En ce moment

    08/09/2020

    À peine 500 euros d’amende avec sursis

    Violence contre un supporter toulousain : le policier plaide coupable

    Par Christophe-Cécil Garnier

    En mai 2018, l’après-match de Toulouse-Lille a été marqué par une charge violente de la police. Yves, un ultra, a été frappé. Le policier auteur des coups écope d’une petite amende.

    Toulouse, palais de justice (31) – Dans les couloirs du Tribunal de grande instance, traversés par des avocats en robes noires et aux masques blancs, Yves détonne avec son sweatshirt violet siglé Toulouse. Ce supporter de 39 ans s’est fait frapper en mai 2018 par un policier après un match de foot entre son club et Lille. Ce lundi 7 septembre, il se tient enfin devant le juge et l’agent en question pour obtenir justice. Depuis deux ans et demi, Yves attend ce moment. « Je n’y croyais plus. »

    L’audience promet d’être rapide, car Karim H. – le policier – passe en reconnaissance préalable de culpabilité, autrement appelé le « plaider-coupable ». Les faits de « violences par une personne dépositaire de l’autorité publique sans incapacité » ont été reconnus par le pandore, il ne reste plus qu’à décider de sa peine. « C’est le bas de l’échelle pénale mais, symboliquement, c’est important », témoigne maître Pierre Debuisson, l’avocat d’Yves.

    Un rassemblement calme

    Dans la petite salle d’audience ronde du Palais de justice, une tapisserie usée est accrochée derrière le juge. L’assemblée est limitée à une trentaine de personnes, Covid-19 oblige. Le magistrat voit passer les affaires les unes après les autres. Avant qu’on arrive à la sienne, Yves rembobine l’histoire.

    En mai 2018, le Toulouse Football Club – Téfécé ou Tef pour les intimes – vient de perdre une nouvelle fois à domicile contre les Lillois.
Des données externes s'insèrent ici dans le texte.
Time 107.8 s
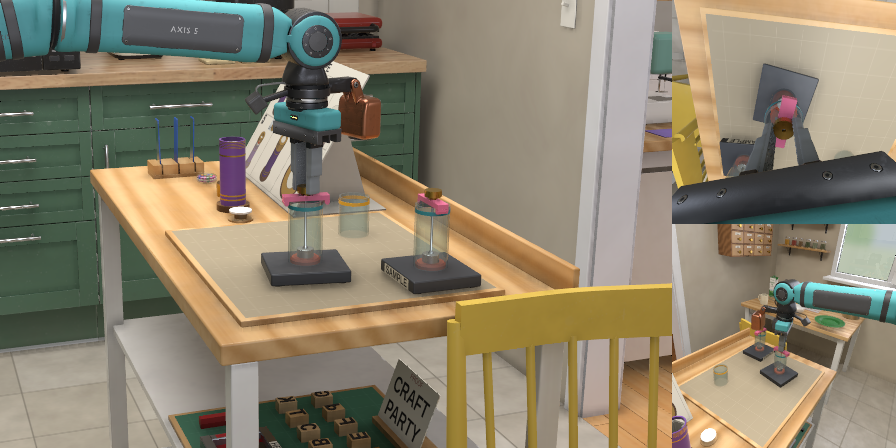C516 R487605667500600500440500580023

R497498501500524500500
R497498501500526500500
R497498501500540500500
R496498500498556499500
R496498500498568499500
L’énième défaite a plongé le club dans la zone de relégation. C’est la crise. Au sortir du stade, Yves comme d’autres supporters restent sur le parvis pour demander des comptes à la direction. Malgré la situation sportive des Violets, l’attroupement est bon enfant et rassemble plusieurs centaines de personnes. On y trouve les ultras des Indians Tolosa, dont Yves fait partie – les ultras sont les supporters en virage qui lancent les chants et font les animations dans les tribunes –, mais aussi des familles et des enfants. « Certains veulent avoir des autographes des joueurs, il y a de tout », confie un autre supporter présent ce jour-là (1). L’intendant du TFC et le capitaine de l’équipe viennent discuter calmement avec les fans. Un de ces derniers craque un fumigène. « C’est festif quoi. » Même si l’attaquant Andy Delort se fait chahuter pour ses prestations ternes.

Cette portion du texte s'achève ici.